Authored by RKSimon on Aug 11 2015, 6:38 AM.

Details

Summary

Most SSE/AVX (non-constant) vector shift instructions only use the lower 64-bits of the 128-bit shift amount vector operand, this patch calls SimplifyDemandedVectorElts to optimize for this.

I had to refactor some of my recent InstCombiner work on the vector shifts to avoid quite a bit of duplicate code. it means that SimplifyX86immshift now (re)decodes the type of shift.

Diff Detail

Repository
rL LLVM

Event Timeline

RKSimon updated this revision to Diff 31803.Aug 11 2015, 6:38 AM
RKSimon retitled this revision from to [InstCombine] SSE/AVX vector shifts demanded shift amount bits.
RKSimon updated this object.
RKSimon added reviewers: andreadb, mkuper, majnemer.
RKSimon set the repository for this revision to rL LLVM.
RKSimon added a subscriber: llvm-commits.
mkuper accepted this revision.Aug 12 2015, 5:35 AM
mkuper edited edge metadata.

LGTM, with a nit, and a question about unrelated code. :-)

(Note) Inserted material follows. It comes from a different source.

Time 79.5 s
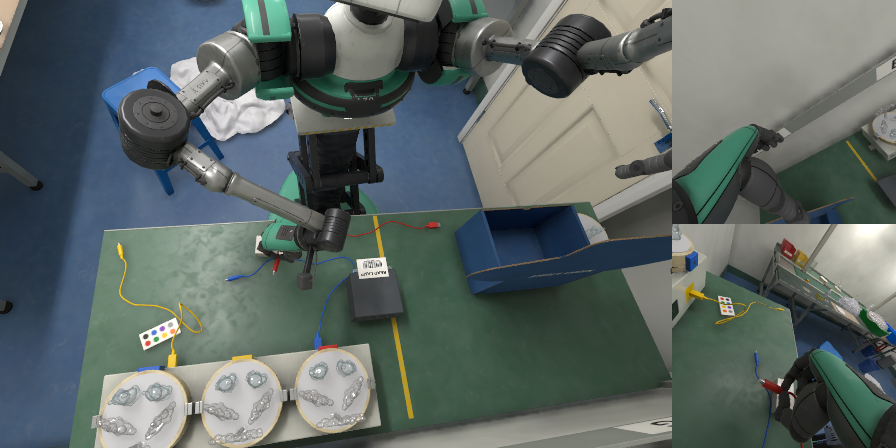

lib/Transforms/InstCombine/InstCombineCalls.cpp
259 ↗(On Diff #31803)

Could this code also be replaced by a call to SimplifyDemandedVectorElts(), to remove duplication? Or does it do something smarter?

876 ↗(On Diff #31803)

all -> only?

This revision is now accepted and ready to land.Aug 12 2015, 5:35 AM

Thanks Michael.

lib/Transforms/InstCombine/InstCombineCalls.cpp
259 ↗(On Diff #31803)

AFAICT SimplifyDemandedVectorElts doesn't help us here - what we'd really need is a helper function that bitcasts a ConstantDataVector and we get the raw APInt values. There is similar code in ConstantFolding.cpp (and DAGCombiner::ConstantFoldBITCASTofBUILD_VECTOR) so it isn't out of the question but beyond the scope of this patch.

876 ↗(On Diff #31803)

OK.

mkuper added inline comments.Aug 12 2015, 7:37 AM
lib/Transforms/InstCombine/InstCombineCalls.cpp
259 ↗(On Diff #31803)

Of course, I definitely didn't mean that should be part of this patch.
(Also, I misread the code, it was a silly question to begin with, sorry for the noise.)

This revision was automatically updated to reflect the committed changes.